In a Trump vs Amazon heavyweight match, others will be the losers

Image credit: Stefan Holm / Shutterstock.com

As recently as late last year it was considered risky to even think that digital behemoths could be under any real threat. Amazon, the largest of them all (bigger than Walmart, Target, Best Buy, Nordstrom, Kohl’s, JC Penney, Sears and Macy’s put together) is getting into everything we do. It is no longer a store selling one product at a time, it is becoming – has already become – an ecosystem that we use almost without conscious thought.

Not many months ago, Amazon was being tipped as the first company on Earth to reach a valuation of a trillion dollars.

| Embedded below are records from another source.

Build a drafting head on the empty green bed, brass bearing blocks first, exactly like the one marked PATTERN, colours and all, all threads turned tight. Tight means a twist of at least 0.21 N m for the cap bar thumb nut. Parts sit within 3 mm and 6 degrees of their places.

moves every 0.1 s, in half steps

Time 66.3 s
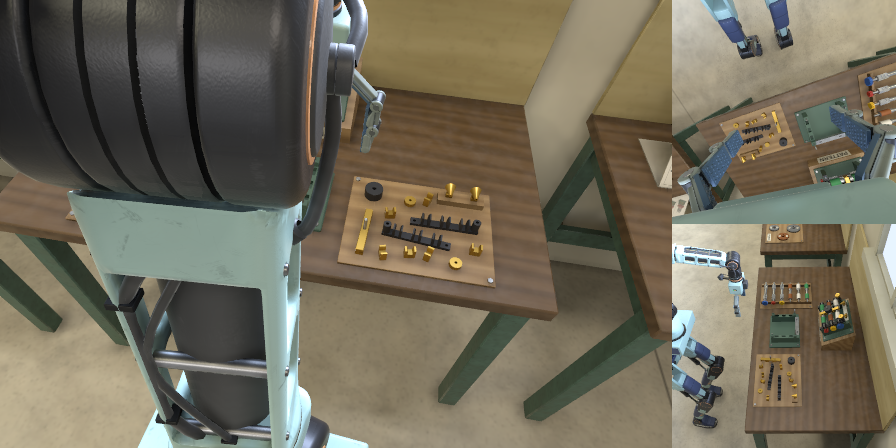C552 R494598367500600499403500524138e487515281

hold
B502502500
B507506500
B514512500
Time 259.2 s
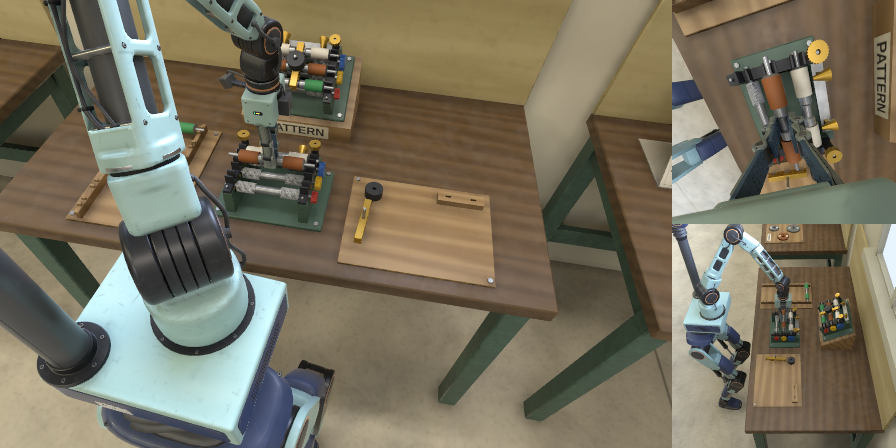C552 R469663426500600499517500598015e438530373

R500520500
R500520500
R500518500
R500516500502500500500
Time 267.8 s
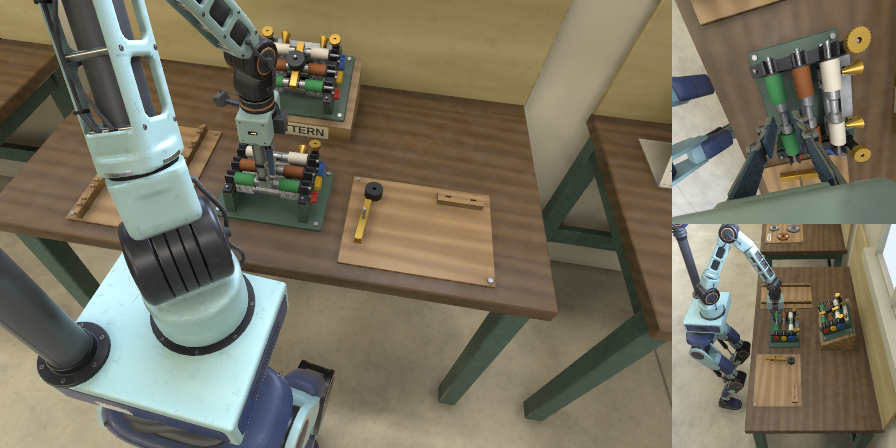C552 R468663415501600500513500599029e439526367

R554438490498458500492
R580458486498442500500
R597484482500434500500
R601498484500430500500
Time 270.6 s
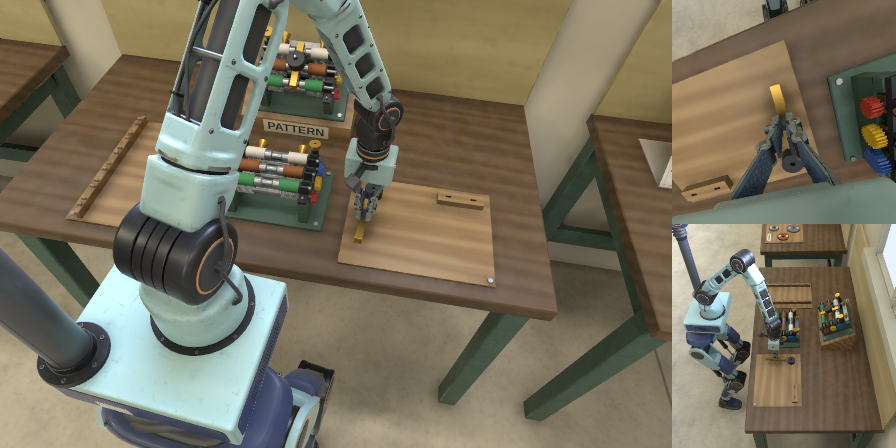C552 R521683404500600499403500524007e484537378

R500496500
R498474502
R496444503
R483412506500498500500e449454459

Yet businesses like Amazon have investors with crazy ideas. They are impressed by companies simply doing something Big. Profit does not seem to come into the equation. When Amazon bought Whole Foods, investors basically paid for it by bumping the stock price upwards more than the value of the deal.

So what could possibly go wrong?

For a long time everyone (including us) said that the fines and taxes that the big digital players were suddenly facing was pocket-money, that it wouldn’t hurt them in the short term.

But it is getting hotter in the kitchen – much hotter.

The reality is that no company will be allowed to become bigger than the country where it lives. More and more people now think that splitting Amazon up is the only logical way of stopping it becoming too large.

If Trump goes after Amazon (and the fact that it sacked some of the more powerful of its 15 major lobbyists last week points to him planning exactly that) then it really could trigger something quite seismic.

What we will see over the coming months is a huge battle between big business and big Government as Trump tries to make Amazon smaller, to ‘protect Ma and Pa America’.

It could be the beginning of a major car crash.

The problems it will cause will not come to rest with Amazon itself. After all, it does something real. It sells and delivers lots of stuff.

Combine that forthcoming battle with recent privacy revelations and we could have a wake-up call that digital businesses are not real businesses and social media based ones even less so. Investors are already restless and might begin to rethink digital businesses in a dot com ‘boom and bust’ kind of way.

If there is a huge shake up, Amazon will obviously survive, so will others that do real things.

In the end, it will be the Facebooks of this world who will suffer more than any other business in the Amazon vs Trump heavyweight knock out match.

Amazon is, at heart, a shop and sells actual stuff. And Facebook, er, isn’t. Its users are its product. Amazon’s users are its customers.

All of which makes us wonder, as we drown in ever more apps and ever more social media, what will the Next Big Thing be?

It may be time to come up with something real for investors to throw money at.

1 Comment

  1. Trump doesn’t care how big Amazon is. He only cares that Jeff Bezos owns the Washington Post, one of his fiercest and most dogged critics. Applying Occam’s Razor, if a Trump tirade can be explained as a narcissistic response to a perceived threat to Trump’s fragile ego, no further explanation is needed.